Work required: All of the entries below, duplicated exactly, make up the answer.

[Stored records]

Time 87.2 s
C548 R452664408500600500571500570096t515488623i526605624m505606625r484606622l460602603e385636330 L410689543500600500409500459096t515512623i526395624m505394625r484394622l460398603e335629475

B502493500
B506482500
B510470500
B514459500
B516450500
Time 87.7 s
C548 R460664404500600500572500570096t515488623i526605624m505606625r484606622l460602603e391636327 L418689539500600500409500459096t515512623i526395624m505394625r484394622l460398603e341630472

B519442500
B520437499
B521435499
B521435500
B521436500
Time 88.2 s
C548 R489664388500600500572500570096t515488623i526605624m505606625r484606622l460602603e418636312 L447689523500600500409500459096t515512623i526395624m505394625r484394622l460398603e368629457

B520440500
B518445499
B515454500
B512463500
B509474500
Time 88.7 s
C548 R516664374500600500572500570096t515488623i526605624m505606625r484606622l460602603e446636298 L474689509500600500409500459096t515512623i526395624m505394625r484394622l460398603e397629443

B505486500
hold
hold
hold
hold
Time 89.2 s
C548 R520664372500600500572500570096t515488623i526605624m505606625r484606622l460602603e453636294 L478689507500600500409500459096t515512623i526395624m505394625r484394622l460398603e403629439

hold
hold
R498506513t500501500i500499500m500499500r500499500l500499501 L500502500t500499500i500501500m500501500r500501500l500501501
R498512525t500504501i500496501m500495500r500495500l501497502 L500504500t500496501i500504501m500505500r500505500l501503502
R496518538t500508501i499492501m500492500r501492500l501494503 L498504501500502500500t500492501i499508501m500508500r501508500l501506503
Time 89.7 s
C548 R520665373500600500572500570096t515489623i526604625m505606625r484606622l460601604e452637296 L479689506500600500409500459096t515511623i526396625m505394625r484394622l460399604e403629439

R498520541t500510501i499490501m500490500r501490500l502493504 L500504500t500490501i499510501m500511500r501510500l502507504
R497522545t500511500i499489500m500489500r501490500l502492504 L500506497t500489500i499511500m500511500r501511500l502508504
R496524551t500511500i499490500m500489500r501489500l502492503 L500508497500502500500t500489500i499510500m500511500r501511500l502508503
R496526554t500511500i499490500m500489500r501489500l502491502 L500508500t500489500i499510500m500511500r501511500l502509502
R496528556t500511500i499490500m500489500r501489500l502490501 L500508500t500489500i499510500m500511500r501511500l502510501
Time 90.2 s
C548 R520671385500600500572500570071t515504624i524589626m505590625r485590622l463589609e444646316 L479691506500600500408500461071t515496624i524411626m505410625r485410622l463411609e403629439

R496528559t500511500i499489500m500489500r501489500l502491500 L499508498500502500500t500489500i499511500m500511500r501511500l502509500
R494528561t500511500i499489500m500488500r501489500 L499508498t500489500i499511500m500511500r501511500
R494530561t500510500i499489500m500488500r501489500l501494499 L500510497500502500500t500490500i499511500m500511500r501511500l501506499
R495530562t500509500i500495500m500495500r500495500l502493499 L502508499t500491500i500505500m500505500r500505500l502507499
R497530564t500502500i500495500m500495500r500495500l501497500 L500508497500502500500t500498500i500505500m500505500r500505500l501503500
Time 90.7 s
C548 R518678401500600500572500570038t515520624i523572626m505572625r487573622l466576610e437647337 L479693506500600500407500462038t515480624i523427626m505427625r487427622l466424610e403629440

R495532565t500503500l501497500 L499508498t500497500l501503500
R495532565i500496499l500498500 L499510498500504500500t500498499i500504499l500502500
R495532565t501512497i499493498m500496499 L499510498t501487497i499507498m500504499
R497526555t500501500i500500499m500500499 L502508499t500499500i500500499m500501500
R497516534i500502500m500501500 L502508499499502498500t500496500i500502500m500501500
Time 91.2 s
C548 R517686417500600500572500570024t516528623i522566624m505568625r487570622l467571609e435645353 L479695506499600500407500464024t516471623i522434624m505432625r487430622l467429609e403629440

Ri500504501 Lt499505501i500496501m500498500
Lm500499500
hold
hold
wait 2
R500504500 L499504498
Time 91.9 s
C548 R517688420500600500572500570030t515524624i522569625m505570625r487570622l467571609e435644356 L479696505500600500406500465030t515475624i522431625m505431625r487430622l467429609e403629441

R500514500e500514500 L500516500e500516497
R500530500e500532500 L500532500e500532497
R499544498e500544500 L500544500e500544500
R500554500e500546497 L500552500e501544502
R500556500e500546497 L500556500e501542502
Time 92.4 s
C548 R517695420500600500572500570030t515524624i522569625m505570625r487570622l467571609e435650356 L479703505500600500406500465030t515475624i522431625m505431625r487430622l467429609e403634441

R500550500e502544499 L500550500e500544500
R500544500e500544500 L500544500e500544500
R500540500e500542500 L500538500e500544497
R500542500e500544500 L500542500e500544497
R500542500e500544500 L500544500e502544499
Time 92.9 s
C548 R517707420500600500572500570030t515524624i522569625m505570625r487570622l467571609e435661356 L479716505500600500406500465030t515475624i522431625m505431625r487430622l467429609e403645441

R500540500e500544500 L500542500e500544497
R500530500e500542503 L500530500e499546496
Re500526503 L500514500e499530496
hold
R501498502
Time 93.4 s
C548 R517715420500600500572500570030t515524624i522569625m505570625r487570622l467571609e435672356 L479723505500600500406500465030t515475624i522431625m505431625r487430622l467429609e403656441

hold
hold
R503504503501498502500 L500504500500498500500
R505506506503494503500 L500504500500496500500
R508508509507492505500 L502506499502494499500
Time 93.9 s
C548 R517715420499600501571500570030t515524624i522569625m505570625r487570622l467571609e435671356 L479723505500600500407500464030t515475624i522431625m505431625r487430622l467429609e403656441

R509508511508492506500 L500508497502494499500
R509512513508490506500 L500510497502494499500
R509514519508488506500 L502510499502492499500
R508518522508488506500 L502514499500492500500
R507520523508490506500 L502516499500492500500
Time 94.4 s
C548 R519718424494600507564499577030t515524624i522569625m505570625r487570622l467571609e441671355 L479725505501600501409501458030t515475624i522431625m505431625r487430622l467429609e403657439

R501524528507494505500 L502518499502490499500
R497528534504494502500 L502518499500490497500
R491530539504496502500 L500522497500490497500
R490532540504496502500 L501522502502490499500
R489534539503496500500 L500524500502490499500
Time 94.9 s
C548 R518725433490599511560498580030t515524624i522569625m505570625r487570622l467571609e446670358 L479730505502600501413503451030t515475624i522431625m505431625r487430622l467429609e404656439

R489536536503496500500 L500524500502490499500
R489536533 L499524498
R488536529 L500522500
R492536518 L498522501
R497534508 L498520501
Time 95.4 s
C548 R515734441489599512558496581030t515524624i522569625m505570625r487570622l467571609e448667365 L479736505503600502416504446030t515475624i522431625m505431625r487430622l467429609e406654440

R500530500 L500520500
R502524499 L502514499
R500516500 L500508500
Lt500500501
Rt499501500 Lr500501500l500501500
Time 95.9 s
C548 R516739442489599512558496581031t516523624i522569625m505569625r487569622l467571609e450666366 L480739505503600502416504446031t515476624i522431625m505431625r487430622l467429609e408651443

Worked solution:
Time 87.2 s
C548 R452664408500600500571500570096t515488623i526605624m505606625r484606622l460602603e385636330 L410689543500600500409500459096t515512623i526395624m505394625r484394622l460398603e335629475

B502493500
B506482500
B510470500
B514459500
B516450500
Time 87.7 s
C548 R460664404500600500572500570096t515488623i526605624m505606625r484606622l460602603e391636327 L418689539500600500409500459096t515512623i526395624m505394625r484394622l460398603e341630472

B519442500
B520437499
B521435499
B521435500
B521436500
Time 88.2 s
C548 R489664388500600500572500570096t515488623i526605624m505606625r484606622l460602603e418636312 L447689523500600500409500459096t515512623i526395624m505394625r484394622l460398603e368629457

B520440500
B518445499
B515454500
B512463500
B509474500
Time 88.7 s
C548 R516664374500600500572500570096t515488623i526605624m505606625r484606622l460602603e446636298 L474689509500600500409500459096t515512623i526395624m505394625r484394622l460398603e397629443

B505486500
hold
hold
hold
hold
Time 89.2 s
C548 R520664372500600500572500570096t515488623i526605624m505606625r484606622l460602603e453636294 L478689507500600500409500459096t515512623i526395624m505394625r484394622l460398603e403629439

hold
hold
R498506513t500501500i500499500m500499500r500499500l500499501 L500502500t500499500i500501500m500501500r500501500l500501501
R498512525t500504501i500496501m500495500r500495500l501497502 L500504500t500496501i500504501m500505500r500505500l501503502
R496518538t500508501i499492501m500492500r501492500l501494503 L498504501500502500500t500492501i499508501m500508500r501508500l501506503
Time 89.7 s
C548 R520665373500600500572500570096t515489623i526604625m505606625r484606622l460601604e452637296 L479689506500600500409500459096t515511623i526396625m505394625r484394622l460399604e403629439

R498520541t500510501i499490501m500490500r501490500l502493504 L500504500t500490501i499510501m500511500r501510500l502507504
R497522545t500511500i499489500m500489500r501490500l502492504 L500506497t500489500i499511500m500511500r501511500l502508504
R496524551t500511500i499490500m500489500r501489500l502492503 L500508497500502500500t500489500i499510500m500511500r501511500l502508503
R496526554t500511500i499490500m500489500r501489500l502491502 L500508500t500489500i499510500m500511500r501511500l502509502
R496528556t500511500i499490500m500489500r501489500l502490501 L500508500t500489500i499510500m500511500r501511500l502510501
Time 90.2 s
C548 R520671385500600500572500570071t515504624i524589626m505590625r485590622l463589609e444646316 L479691506500600500408500461071t515496624i524411626m505410625r485410622l463411609e403629439

R496528559t500511500i499489500m500489500r501489500l502491500 L499508498500502500500t500489500i499511500m500511500r501511500l502509500
R494528561t500511500i499489500m500488500r501489500 L499508498t500489500i499511500m500511500r501511500
R494530561t500510500i499489500m500488500r501489500l501494499 L500510497500502500500t500490500i499511500m500511500r501511500l501506499
R495530562t500509500i500495500m500495500r500495500l502493499 L502508499t500491500i500505500m500505500r500505500l502507499
R497530564t500502500i500495500m500495500r500495500l501497500 L500508497500502500500t500498500i500505500m500505500r500505500l501503500
Time 90.7 s
C548 R518678401500600500572500570038t515520624i523572626m505572625r487573622l466576610e437647337 L479693506500600500407500462038t515480624i523427626m505427625r487427622l466424610e403629440

R495532565t500503500l501497500 L499508498t500497500l501503500
R495532565i500496499l500498500 L499510498500504500500t500498499i500504499l500502500
R495532565t501512497i499493498m500496499 L499510498t501487497i499507498m500504499
R497526555t500501500i500500499m500500499 L502508499t500499500i500500499m500501500
R497516534i500502500m500501500 L502508499499502498500t500496500i500502500m500501500
Time 91.2 s
C548 R517686417500600500572500570024t516528623i522566624m505568625r487570622l467571609e435645353 L479695506499600500407500464024t516471623i522434624m505432625r487430622l467429609e403629440

Ri500504501 Lt499505501i500496501m500498500
Lm500499500
hold
hold
wait 2
R500504500 L499504498
Time 91.9 s
C548 R517688420500600500572500570030t515524624i522569625m505570625r487570622l467571609e435644356 L479696505500600500406500465030t515475624i522431625m505431625r487430622l467429609e403629441

R500514500e500514500 L500516500e500516497
R500530500e500532500 L500532500e500532497
R499544498e500544500 L500544500e500544500
R500554500e500546497 L500552500e501544502
R500556500e500546497 L500556500e501542502
Time 92.4 s
C548 R517695420500600500572500570030t515524624i522569625m505570625r487570622l467571609e435650356 L479703505500600500406500465030t515475624i522431625m505431625r487430622l467429609e403634441

R500550500e502544499 L500550500e500544500
R500544500e500544500 L500544500e500544500
R500540500e500542500 L500538500e500544497
R500542500e500544500 L500542500e500544497
R500542500e500544500 L500544500e502544499
Time 92.9 s
C548 R517707420500600500572500570030t515524624i522569625m505570625r487570622l467571609e435661356 L479716505500600500406500465030t515475624i522431625m505431625r487430622l467429609e403645441

R500540500e500544500 L500542500e500544497
R500530500e500542503 L500530500e499546496
Re500526503 L500514500e499530496
hold
R501498502
Time 93.4 s
C548 R517715420500600500572500570030t515524624i522569625m505570625r487570622l467571609e435672356 L479723505500600500406500465030t515475624i522431625m505431625r487430622l467429609e403656441

hold
hold
R503504503501498502500 L500504500500498500500
R505506506503494503500 L500504500500496500500
R508508509507492505500 L502506499502494499500
Time 93.9 s
C548 R517715420499600501571500570030t515524624i522569625m505570625r487570622l467571609e435671356 L479723505500600500407500464030t515475624i522431625m505431625r487430622l467429609e403656441

R509508511508492506500 L500508497502494499500
R509512513508490506500 L500510497502494499500
R509514519508488506500 L502510499502492499500
R508518522508488506500 L502514499500492500500
R507520523508490506500 L502516499500492500500
Time 94.4 s
C548 R519718424494600507564499577030t515524624i522569625m505570625r487570622l467571609e441671355 L479725505501600501409501458030t515475624i522431625m505431625r487430622l467429609e403657439

R501524528507494505500 L502518499502490499500
R497528534504494502500 L502518499500490497500
R491530539504496502500 L500522497500490497500
R490532540504496502500 L501522502502490499500
R489534539503496500500 L500524500502490499500
Time 94.9 s
C548 R518725433490599511560498580030t515524624i522569625m505570625r487570622l467571609e446670358 L479730505502600501413503451030t515475624i522431625m505431625r487430622l467429609e404656439

R489536536503496500500 L500524500502490499500
R489536533 L499524498
R488536529 L500522500
R492536518 L498522501
R497534508 L498520501
Time 95.4 s
C548 R515734441489599512558496581030t515524624i522569625m505570625r487570622l467571609e448667365 L479736505503600502416504446030t515475624i522431625m505431625r487430622l467429609e406654440

R500530500 L500520500
R502524499 L502514499
R500516500 L500508500
Lt500500501
Rt499501500 Lr500501500l500501500
Time 95.9 s
C548 R516739442489599512558496581031t516523624i522569625m505569625r487569622l467571609e450666366 L480739505503600502416504446031t515476624i522431625m505431625r487430622l467429609e408651443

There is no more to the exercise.